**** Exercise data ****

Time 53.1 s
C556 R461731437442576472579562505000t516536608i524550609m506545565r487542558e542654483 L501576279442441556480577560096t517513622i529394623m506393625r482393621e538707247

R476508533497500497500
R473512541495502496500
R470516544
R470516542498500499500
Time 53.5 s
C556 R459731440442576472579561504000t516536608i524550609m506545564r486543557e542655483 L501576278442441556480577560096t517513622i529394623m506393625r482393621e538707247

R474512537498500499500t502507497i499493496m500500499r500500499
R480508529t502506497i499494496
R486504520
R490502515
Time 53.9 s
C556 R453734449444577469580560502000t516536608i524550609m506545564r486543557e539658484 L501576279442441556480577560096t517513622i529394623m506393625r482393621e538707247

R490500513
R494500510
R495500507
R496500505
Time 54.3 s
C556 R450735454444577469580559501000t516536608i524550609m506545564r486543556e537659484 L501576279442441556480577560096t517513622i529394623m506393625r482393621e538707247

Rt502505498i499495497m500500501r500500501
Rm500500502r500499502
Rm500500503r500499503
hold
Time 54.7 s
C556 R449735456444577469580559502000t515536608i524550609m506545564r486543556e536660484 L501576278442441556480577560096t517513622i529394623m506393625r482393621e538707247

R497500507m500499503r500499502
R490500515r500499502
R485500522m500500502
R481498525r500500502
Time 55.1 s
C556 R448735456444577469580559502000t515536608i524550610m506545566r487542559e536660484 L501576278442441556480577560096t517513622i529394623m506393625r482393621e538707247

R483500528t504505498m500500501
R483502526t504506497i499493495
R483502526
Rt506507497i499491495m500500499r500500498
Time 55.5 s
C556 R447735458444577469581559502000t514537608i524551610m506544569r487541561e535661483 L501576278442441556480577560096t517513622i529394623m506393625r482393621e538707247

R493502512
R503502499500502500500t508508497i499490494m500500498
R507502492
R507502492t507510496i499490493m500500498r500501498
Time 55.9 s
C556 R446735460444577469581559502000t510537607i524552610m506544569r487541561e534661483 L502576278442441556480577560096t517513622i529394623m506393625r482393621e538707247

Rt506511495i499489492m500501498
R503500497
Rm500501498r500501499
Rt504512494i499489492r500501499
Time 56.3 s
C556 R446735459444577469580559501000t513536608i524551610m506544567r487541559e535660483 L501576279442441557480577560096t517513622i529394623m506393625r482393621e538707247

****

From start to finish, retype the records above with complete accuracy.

Time 53.1 s
C556 R461731437442576472579562505000t516536608i524550609m506545565r487542558e542654483 L501576279442441556480577560096t517513622i529394623m506393625r482393621e538707247

R476508533497500497500
R473512541495502496500
R470516544
R470516542498500499500
Time 53.5 s
C556 R459731440442576472579561504000t516536608i524550609m506545564r486543557e542655483 L501576278442441556480577560096t517513622i529394623m506393625r482393621e538707247

R474512537498500499500t502507497i499493496m500500499r500500499
R480508529t502506497i499494496
R486504520
R490502515
Time 53.9 s
C556 R453734449444577469580560502000t516536608i524550609m506545564r486543557e539658484 L501576279442441556480577560096t517513622i529394623m506393625r482393621e538707247

R490500513
R494500510
R495500507
R496500505
Time 54.3 s
C556 R450735454444577469580559501000t516536608i524550609m506545564r486543556e537659484 L501576279442441556480577560096t517513622i529394623m506393625r482393621e538707247

Rt502505498i499495497m500500501r500500501
Rm500500502r500499502
Rm500500503r500499503
hold
Time 54.7 s
C556 R449735456444577469580559502000t515536608i524550609m506545564r486543556e536660484 L501576278442441556480577560096t517513622i529394623m506393625r482393621e538707247

R497500507m500499503r500499502
R490500515r500499502
R485500522m500500502
R481498525r500500502
Time 55.1 s
C556 R448735456444577469580559502000t515536608i524550610m506545566r487542559e536660484 L501576278442441556480577560096t517513622i529394623m506393625r482393621e538707247

R483500528t504505498m500500501
R483502526t504506497i499493495
R483502526
Rt506507497i499491495m500500499r500500498
Time 55.5 s
C556 R447735458444577469581559502000t514537608i524551610m506544569r487541561e535661483 L501576278442441556480577560096t517513622i529394623m506393625r482393621e538707247

R493502512
R503502499500502500500t508508497i499490494m500500498
R507502492
R507502492t507510496i499490493m500500498r500501498
Time 55.9 s
C556 R446735460444577469581559502000t510537607i524552610m506544569r487541561e534661483 L502576278442441556480577560096t517513622i529394623m506393625r482393621e538707247

Rt506511495i499489492m500501498
R503500497
Rm500501498r500501499
Rt504512494i499489492r500501499
Time 56.3 s
C556 R446735459444577469580559501000t513536608i524551610m506544567r487541559e535660483 L501576279442441557480577560096t517513622i529394623m506393625r482393621e538707247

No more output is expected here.